El representante de la Justicia dio orden de retirar a José de allí y conducirlo a su celda.

Le desataron y entre guardias se marchó un hombre aterrado y absolutamente perplejo. La reparación del garrote vil no fue rápida. Entre los funcionarios de la cárcel no había un herrero y mientras se buscaba una solución, fatal para José, a todos nos subía por el cuello una congoja, un sudor de repeluzno. Uno de los presentes dijo que conocía a un guarnicionero muy hábil que vivía en Marqués de San Nicolás, la calle Mayor de Logroño, y que lo sabría arreglar: fueron a por él.

Había transcurrido más de media hora, estábamos con el ánimo encogido, al principio de la espera todos guardábamos silencio, hasta quebrar luego con una charla tímida el apuro que engendra la muerte. Como en un velatorio, hablábamos bajito, los fumadores fumaban, y nadie quería recordar el motivo que nos hacía esperar allí. En la sala habilitada para la ejecución faltaba el aire, no había espacio, todos esperábamos que al que tenían que matar lo matasen enseguida y podernos ir al aire fresco de la mañana. Era una situación terrible: las leyes dictaban que aquella reunión solo se disolvía con un cadáver bien muerto.

Desgraciadamente para el de Entrena subsanaron la avería y el representante de la Justicia reclamó de nuevo la presencia del preso.

 

Segunda y definitiva ejecución y la muerte

Pero el reo era un animal resabiado y no colaboró en absoluto en esta segunda ocasión.
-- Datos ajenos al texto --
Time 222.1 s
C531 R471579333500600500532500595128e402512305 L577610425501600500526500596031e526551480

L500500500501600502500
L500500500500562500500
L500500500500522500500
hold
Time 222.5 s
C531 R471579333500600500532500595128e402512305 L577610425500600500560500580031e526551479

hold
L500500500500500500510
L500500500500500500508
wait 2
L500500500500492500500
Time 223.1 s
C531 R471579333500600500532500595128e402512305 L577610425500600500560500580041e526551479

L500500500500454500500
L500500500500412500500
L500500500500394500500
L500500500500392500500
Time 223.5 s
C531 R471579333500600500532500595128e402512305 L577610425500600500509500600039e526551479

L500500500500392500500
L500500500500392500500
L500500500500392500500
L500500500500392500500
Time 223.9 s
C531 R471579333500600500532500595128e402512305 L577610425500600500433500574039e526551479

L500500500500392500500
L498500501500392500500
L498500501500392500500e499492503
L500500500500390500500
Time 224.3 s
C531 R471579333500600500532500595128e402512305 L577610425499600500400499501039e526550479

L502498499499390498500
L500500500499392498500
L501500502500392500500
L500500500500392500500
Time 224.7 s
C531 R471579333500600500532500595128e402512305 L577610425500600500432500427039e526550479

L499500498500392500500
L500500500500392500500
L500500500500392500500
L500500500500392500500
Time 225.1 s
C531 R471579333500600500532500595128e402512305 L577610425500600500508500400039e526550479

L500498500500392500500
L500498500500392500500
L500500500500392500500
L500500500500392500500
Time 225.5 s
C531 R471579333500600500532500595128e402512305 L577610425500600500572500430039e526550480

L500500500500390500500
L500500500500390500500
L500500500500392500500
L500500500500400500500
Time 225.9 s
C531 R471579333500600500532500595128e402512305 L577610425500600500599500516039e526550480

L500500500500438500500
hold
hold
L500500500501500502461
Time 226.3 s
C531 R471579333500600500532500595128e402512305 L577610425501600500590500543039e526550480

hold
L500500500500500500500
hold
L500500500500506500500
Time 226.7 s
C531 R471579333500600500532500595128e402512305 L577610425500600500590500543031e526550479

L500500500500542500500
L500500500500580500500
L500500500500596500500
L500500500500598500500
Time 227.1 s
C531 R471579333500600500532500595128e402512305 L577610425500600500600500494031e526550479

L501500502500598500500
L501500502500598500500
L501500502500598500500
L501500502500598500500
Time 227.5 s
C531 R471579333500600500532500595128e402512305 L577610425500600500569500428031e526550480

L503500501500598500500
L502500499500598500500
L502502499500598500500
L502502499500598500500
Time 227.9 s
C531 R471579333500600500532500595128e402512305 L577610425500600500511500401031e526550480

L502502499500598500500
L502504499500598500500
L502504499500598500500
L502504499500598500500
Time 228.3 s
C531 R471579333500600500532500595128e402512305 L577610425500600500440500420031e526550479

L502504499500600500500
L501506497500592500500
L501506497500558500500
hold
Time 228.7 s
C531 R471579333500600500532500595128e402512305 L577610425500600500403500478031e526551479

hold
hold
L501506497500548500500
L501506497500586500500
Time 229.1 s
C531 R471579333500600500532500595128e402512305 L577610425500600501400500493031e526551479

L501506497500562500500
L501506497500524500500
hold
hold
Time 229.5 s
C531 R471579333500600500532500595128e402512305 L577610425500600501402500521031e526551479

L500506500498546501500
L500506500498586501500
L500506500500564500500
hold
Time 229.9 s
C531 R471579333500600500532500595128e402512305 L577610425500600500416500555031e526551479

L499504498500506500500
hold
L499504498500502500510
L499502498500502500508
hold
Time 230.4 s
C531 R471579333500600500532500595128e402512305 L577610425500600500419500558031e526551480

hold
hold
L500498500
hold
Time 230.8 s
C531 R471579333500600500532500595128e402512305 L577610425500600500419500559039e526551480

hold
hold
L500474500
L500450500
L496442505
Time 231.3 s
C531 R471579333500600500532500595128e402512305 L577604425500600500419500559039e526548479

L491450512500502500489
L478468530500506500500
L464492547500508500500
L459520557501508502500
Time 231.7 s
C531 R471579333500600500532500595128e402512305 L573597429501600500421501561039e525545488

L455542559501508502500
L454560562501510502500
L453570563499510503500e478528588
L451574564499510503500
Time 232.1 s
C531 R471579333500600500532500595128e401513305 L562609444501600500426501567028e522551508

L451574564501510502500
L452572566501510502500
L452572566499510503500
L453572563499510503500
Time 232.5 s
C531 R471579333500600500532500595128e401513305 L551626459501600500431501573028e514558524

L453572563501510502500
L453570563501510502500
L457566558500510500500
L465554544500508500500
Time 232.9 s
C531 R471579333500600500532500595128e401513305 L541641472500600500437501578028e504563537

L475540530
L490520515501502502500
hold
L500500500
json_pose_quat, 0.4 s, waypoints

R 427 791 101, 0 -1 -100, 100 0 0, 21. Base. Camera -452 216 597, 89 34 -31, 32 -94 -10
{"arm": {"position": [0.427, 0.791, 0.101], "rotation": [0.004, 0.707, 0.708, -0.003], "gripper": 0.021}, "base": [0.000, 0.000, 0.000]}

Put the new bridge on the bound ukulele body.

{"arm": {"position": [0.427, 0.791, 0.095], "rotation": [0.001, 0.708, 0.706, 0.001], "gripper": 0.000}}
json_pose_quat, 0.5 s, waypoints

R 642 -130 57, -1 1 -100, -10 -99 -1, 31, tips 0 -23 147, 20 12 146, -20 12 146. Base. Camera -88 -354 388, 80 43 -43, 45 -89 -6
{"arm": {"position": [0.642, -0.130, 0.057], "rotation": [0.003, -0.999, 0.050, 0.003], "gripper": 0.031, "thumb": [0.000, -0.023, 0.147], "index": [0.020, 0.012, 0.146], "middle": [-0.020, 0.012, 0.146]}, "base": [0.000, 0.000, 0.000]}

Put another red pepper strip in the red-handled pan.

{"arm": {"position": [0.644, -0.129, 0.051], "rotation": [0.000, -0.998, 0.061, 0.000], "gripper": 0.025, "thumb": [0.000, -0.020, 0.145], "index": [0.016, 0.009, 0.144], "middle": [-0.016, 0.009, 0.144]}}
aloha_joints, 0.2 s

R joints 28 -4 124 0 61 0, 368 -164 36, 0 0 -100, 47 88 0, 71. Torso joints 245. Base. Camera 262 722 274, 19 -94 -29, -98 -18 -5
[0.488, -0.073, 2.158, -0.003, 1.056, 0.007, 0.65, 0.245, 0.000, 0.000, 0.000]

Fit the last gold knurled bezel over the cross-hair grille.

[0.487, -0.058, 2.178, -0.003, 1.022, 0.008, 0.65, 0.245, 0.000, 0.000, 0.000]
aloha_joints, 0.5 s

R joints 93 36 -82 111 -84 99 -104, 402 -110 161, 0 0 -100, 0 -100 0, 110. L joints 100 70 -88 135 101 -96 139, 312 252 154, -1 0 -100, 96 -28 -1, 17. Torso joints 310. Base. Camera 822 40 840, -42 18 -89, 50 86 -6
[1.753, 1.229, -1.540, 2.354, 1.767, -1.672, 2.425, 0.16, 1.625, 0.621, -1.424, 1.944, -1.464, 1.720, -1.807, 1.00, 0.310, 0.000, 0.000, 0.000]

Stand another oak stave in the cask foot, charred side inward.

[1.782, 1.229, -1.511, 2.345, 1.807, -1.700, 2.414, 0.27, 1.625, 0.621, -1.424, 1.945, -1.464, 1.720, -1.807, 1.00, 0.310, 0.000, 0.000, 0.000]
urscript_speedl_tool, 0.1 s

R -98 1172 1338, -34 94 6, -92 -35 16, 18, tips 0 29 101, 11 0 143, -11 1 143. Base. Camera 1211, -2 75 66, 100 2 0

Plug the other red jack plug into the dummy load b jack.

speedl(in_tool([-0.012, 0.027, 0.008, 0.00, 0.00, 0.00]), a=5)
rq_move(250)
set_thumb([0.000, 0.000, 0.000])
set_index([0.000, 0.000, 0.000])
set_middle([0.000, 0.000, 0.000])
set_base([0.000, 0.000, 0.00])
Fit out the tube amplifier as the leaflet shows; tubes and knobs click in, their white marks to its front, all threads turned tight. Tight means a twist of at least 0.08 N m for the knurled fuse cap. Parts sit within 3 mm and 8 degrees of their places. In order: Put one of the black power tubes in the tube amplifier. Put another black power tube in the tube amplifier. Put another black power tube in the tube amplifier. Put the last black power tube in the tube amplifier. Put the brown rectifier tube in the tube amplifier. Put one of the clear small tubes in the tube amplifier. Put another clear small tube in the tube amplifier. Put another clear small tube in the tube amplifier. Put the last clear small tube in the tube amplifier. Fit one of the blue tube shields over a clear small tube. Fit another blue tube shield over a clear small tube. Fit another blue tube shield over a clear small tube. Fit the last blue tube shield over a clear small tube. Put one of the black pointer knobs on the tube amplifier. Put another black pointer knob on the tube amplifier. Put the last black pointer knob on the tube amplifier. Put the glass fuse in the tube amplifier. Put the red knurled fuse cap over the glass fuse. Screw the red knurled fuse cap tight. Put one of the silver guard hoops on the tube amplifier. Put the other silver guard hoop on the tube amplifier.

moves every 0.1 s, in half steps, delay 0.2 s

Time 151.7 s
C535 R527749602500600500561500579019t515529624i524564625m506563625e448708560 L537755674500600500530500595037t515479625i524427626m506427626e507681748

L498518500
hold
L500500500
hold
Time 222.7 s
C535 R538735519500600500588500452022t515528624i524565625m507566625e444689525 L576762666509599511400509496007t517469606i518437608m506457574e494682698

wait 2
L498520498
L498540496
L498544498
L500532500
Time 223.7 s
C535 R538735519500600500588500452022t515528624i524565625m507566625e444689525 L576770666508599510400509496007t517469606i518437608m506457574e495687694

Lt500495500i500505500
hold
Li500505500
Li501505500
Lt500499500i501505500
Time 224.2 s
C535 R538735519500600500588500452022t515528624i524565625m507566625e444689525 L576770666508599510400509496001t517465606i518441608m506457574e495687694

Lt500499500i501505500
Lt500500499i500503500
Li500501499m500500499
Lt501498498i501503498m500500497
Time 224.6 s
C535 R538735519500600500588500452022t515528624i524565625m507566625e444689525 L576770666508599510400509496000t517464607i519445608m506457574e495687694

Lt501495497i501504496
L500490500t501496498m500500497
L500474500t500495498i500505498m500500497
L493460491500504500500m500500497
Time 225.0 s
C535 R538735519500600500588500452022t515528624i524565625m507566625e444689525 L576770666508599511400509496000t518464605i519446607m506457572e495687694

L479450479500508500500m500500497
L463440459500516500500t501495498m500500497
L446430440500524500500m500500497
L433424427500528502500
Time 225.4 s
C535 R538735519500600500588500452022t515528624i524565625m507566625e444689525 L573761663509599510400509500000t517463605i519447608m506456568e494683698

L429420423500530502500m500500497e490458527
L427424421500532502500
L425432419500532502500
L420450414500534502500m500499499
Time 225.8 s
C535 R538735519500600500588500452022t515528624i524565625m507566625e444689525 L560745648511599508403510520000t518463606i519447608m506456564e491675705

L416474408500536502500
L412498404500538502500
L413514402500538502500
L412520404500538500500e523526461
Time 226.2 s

Cuando le traían desde la celda José organizó un tremendo escándalo de gritos y convulsiones (o contorsiones), intentaba patalear y bracear, pero las ligaduras se lo impedían. Iba muy atado y su resistencia la quebraban cuatro policías armados que lo arrastraban al matadero. El cabrero había perdido la contención y daba alaridos, se revelaba al ser obligado a sentarse por segunda vez en la banqueta, al pie del poste, y fue llamado al orden por una de las autoridades allí presentes. Satanás no hizo caso: maldecía, torcía el cuello, miraba al techo y al suelo, se revolvía y juraba a voces: “¡Cagüen sos!”. Le salía el instinto de animal fiero ante la muerte.

Finalmente le volvieron a atar las manos por detrás del poste al que estaba fijado el tornillo del garrote. Era una postura extraña, un abrazo incómodo al madero de su tormento. El cuerpo de Barriobero no colaboraba esta segunda vez en absoluto, la masa de sus músculos en un enervado calambre, las piernas estiradas, el cuello encendido de sangre y tenso como el tronco de un alcornoque. Sólo se oían las palabras en grito de José.

Los funcionarios y los policías iban a lo suyo, a reducirle, a sentarle, a inmovilizarle los brazos, sujetarle el cuello, ponerlo en postura, quitarle la vida lo más rápido, acabar de una vez sin contemplaciones.

Mientras los afamados servidores de la justicia trataban de poner el aparato en condiciones. Barriobero gritaba: “¡Un tiro que me den un tiro, que sufro mucho!”.–Paciencia hijo, ten paciencia… –murmuraba el presbítero.

Y los funcionarios y el verdugo sudando tinta con aquel cuello y aquel tornillo. Varias veces el juez mandó que se detuvieran en sus manipulaciones, y ordenó que no se hiciera sufrir al reo. La escena era insufrible para todos los presentes. El médico, lívido; el verdugo, avergonzado; el cura, cabizbajo

Finalmente la voz de la autoridad se escuchó clara, como una orden militar de asalto. Dijo, ¡Adelante!” –dirigiéndose al verdugo.

Frutos Fuentes Estébanez, el ejecutor de la Justicia, giró con violencia los brazos del tornillo; una vuelta, dos, notó la oposición del cuello, y no dejó escapar ni un grito de José; otro giro, otra vuelta y media vuelta más, y con ésta el cuello se tronchó, y el verdugo mantuvo la presión con gesto feroz…

El médico tenía cogido el antebrazo del infeliz, pero apenas el galeno se decidía a declarar que José había fallecido, éste recuperaba un simulacro de débil pulso. Con unas manos de doncella el doctor se atrevió a alcanzar la arteria carótida, bajo la mandíbula, y con los dedos junto a la cara testificó de nuevo.

–En efecto, ya está muerto –dijo el forense.